The Indianapolis City-County Council is slated to vote Monday night on the updated municipal sign ordinance, which for the first time in decades makes comprehensive changes to regulations concerning the size, aesthetics and locations of signs and advertisements in Indianapolis.

Neighborhood leaders cheered when the proposed ordinance passed passed out of committee earlier this month with a unanimous vote after council members stripped a provision that would have allowed digital billboards in Indianapolis.

The ordinance, if passed Monday night, also includes several big rule changes for business signs that some residents say have been flying under the radar throughout the approval process. 

“The major part of the ordinance is the business sign portion,” said Ed Williams, a former city planner and current land-use consultant who often works for the business sign industry. “Billboards have always gotten too much attention because there are so many people who hate them.”

One of the biggest proposed changes involves significant height restrictions for freestanding pole and pylon commercial signs. Pole signs are those where the face is attached to one or more poles anchored in the ground. Pylon signs have their face attached to a base consisting of supports that are anywhere from 20 percent to 100 percent of the width of the widest part of the sign face.

Currently, pole and pylon signs are permitted to stand 40 feet tall in most commercial and industrial zoning districts, and 25 feet in office and mixed-use areas. 

The proposed new ordinance sets the maximum height at 25 feet tall for pylon signs in commercial, industrial and mixed-used districts. Pole signs are allowed to be 20 feet tall in commercial and industrial districts. Existing signs are grandfathered in as long as the size, location or height is unchanged.

Williams said the height restrictions “will have a monumentally negative impact on the Marion County business community.” 

“The change is based purely on aesthetics, which is subjective and, therefore, relative to individual preferences, and which is a very poor basis for legislation,” Williams said. “Many businesses and institutions depend on adequate identification and public exposure for success.”
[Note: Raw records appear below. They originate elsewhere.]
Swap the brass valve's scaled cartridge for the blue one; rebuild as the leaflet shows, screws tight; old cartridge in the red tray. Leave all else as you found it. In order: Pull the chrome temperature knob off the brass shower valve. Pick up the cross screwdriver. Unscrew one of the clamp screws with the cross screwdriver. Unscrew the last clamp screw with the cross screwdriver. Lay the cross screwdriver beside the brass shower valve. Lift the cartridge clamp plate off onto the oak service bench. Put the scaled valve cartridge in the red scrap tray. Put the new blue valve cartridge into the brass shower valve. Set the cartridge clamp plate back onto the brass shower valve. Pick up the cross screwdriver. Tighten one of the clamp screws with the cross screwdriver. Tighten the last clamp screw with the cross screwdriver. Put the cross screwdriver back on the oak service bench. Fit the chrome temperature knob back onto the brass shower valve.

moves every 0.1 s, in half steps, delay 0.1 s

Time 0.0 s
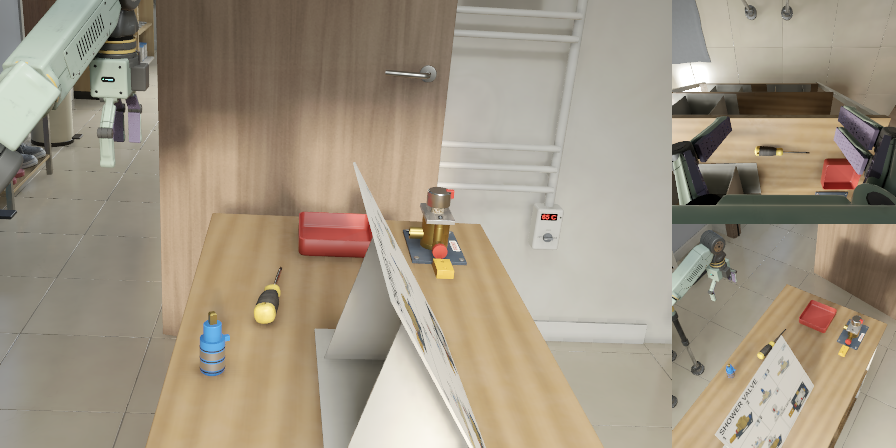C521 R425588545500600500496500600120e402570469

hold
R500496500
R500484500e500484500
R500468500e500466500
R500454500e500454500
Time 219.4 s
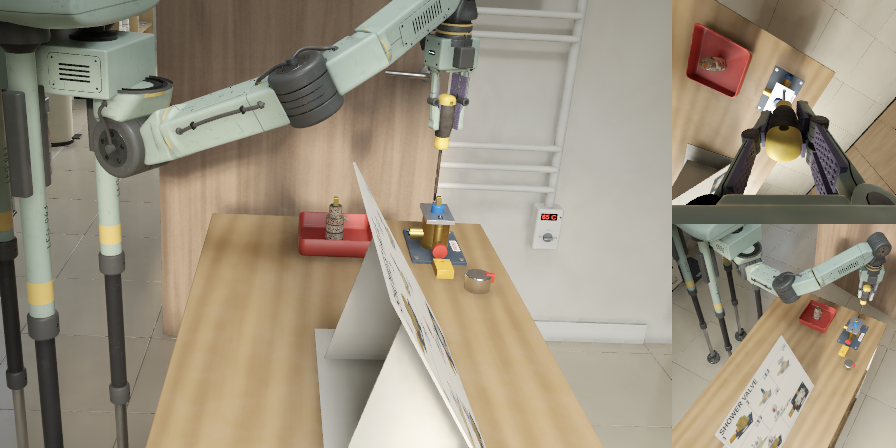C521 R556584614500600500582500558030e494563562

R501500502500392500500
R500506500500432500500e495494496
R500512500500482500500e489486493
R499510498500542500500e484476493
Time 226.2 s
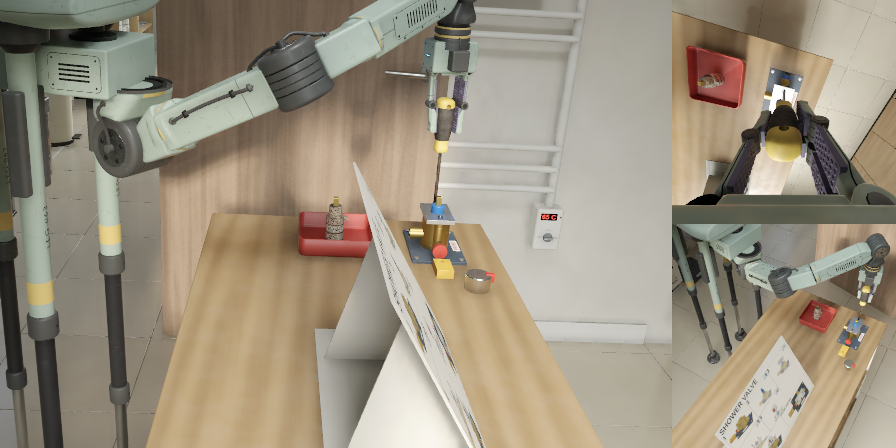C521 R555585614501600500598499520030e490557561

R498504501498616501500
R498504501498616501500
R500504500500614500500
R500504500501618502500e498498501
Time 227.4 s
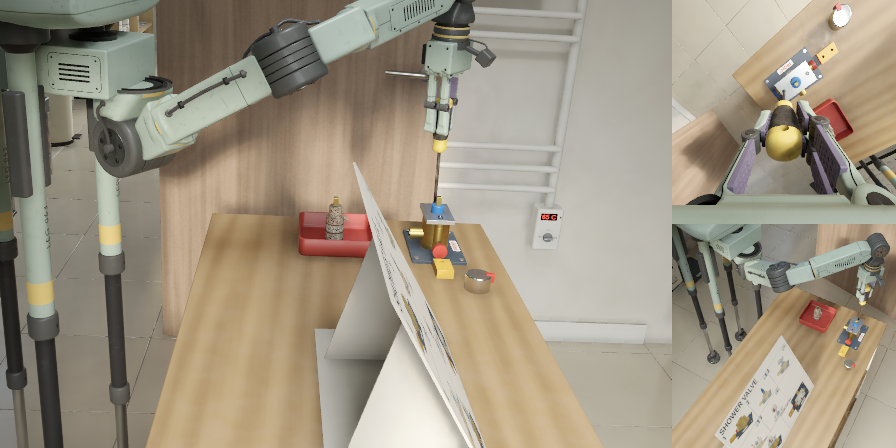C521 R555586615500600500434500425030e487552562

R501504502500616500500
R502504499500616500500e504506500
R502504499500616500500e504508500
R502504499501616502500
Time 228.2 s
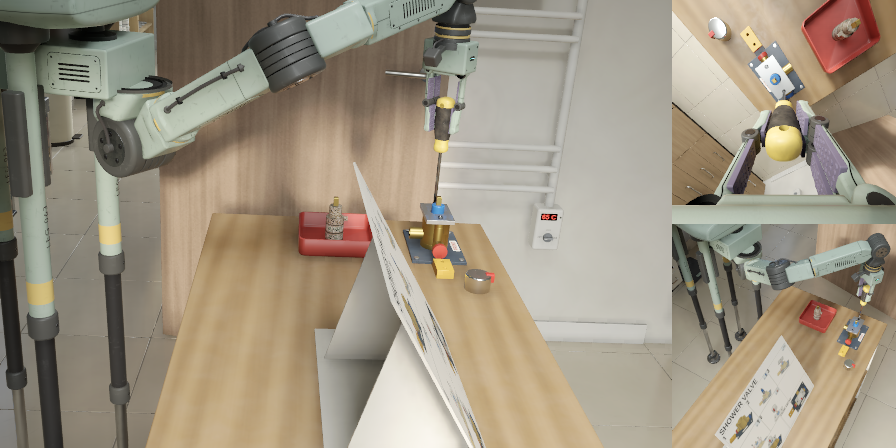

But the city of Indianapolis says the rationale for the change is that “contemporary sign codes are moving toward shorter signs that are closer to the right-of-way,” according to communications officer Andrea Watts of the Department of Metropolitan Development. 

“This lends itself to a more neighborhood commercial design scenario," Watts told IBJ, "rather than towering signs that are out of scale as compared to right-of-ways."

The ordinance has been making its way through the approval process for months. It passed the Metropolitan Development Commission unanimously in early December. And after postponing a January council committee vote on the ordinance over the digital billboard provision, it passed out of committee Feb. 11.